Like I said, it was plowing through the water, not up on plane. That plowing is what is keeping the RPMs low I'm guessing.

 

I'll try to find a better tach option and a lower pitch prop to see what happens.

 

 

Highlighted
Skipper
Posts: 11
Registered: ‎11-03-2014

Re: Having trouble getting traction.

transom - 1.jpg

 

 

Changed the prop to a 15 pitch, actually made it worse. Here's a picture showing the motor in top position on the transom. The boat is sitting on a flatbed. Is it still too low?

 

Highlighted
Skipper
Posts: 3
Registered: ‎08-29-2013

Re: Having trouble getting traction.

I agree with Bill, work boats are a totally different scenario.  A lot of factors come into play with them like total weight and distribution, log diameter length and configuration, bow shape etc etc.  The more information you can give us the easier it will be to lend a hand in diagnosis as any one or more of multiple variables could be causing the problem.  The image you posted looks close to right for a work boat height in relation to the transom pod but how it sits in the water is also important.  

 

 

Highlighted
Skipper
Posts: 11
Registered: ‎11-03-2014

Re: Having trouble getting traction.

[ Edited ]

In looking at the transom and motor, I noticed if I drew a line down the transom and extended that line past the motor, it crossed the propeller about midway. So as I got up and planed off, the water flowing over the lower unit is extremely disturbed by the transom plowing through the water.

 

I dropped the motor to the bottom setting, and I then cut the bottom of the transom and reshaped it. Now the transom is closer to 17" instead of 20". At this point it is not great, but it works. The 15 pitch prop now gets me to about 5500 RPM.

 

These pontoon transoms are very different than a flat bottom boat where the water behind the boat is almost totally undisturbed. The angle on the transom is a problem. I think a permenent fix will be to replace the transom with a longer one without such a sharp angle, maybe one of those short center tube transoms.

 

I still havn't figured out why this boat runs with the bow so low. Two similar workboats I use run with the bow up a bit more and that ride can be adjusted with the motor trim, just like you'd expect.

Highlighted
Admiral
Posts: 8,571
Registered: ‎07-14-2011

Re: Having trouble getting traction.

Just for grins, check the pontoons for water.

 

Glad to hear that your fix helped things and that the motor is turning the correct rpm now.

 

Standard transom angle is 13 degrees plus or minus 1 degree.

 

 

 


"There is never just one thing wrong with a boat";
                    -- Travis McGee, main character in a book series by John D. McDonald 


 



***************

The factory recommends that a properly trained technician service your Johnson or Evinrude outboard motor. Should you elect to perform repairs yourself, use caution, common sense, and observe safety procedures in the vicinity of flammable liquids, around moving parts, near high-temperature components, and working with electrical or ignition systems.

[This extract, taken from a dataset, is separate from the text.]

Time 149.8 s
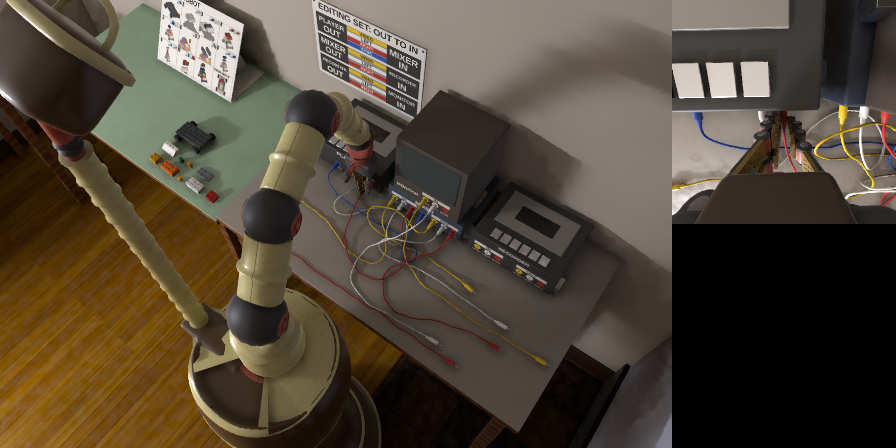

The information offered here is only general in nature and should not be construed as complete factory approved procedures, techniques, or specifications. Always use the proper service manual for your motor, up-to-date service literature, the correct tools, and have an understanding of how to proceed with troubleshooting and repair methods. If you are unsure or uncomfortable with a procedure, a situation, or a technique, enlist the services of a factory trained technician.


Highlighted
Skipper
Posts: 11
Registered: ‎11-03-2014

Re: Having trouble getting traction.

I should have been more clear about which transom angle I was referring to, it is the bottom of the transom, not the back.

 

This transom has lifting fins along the sides, I'm beginning to suspect these are pushing the back of the boat up and driving the bow down.

 

We open the pontoons after each use to drain any water. Besides the obvious reasons for this, it also reduces the chance of spreading invasive species.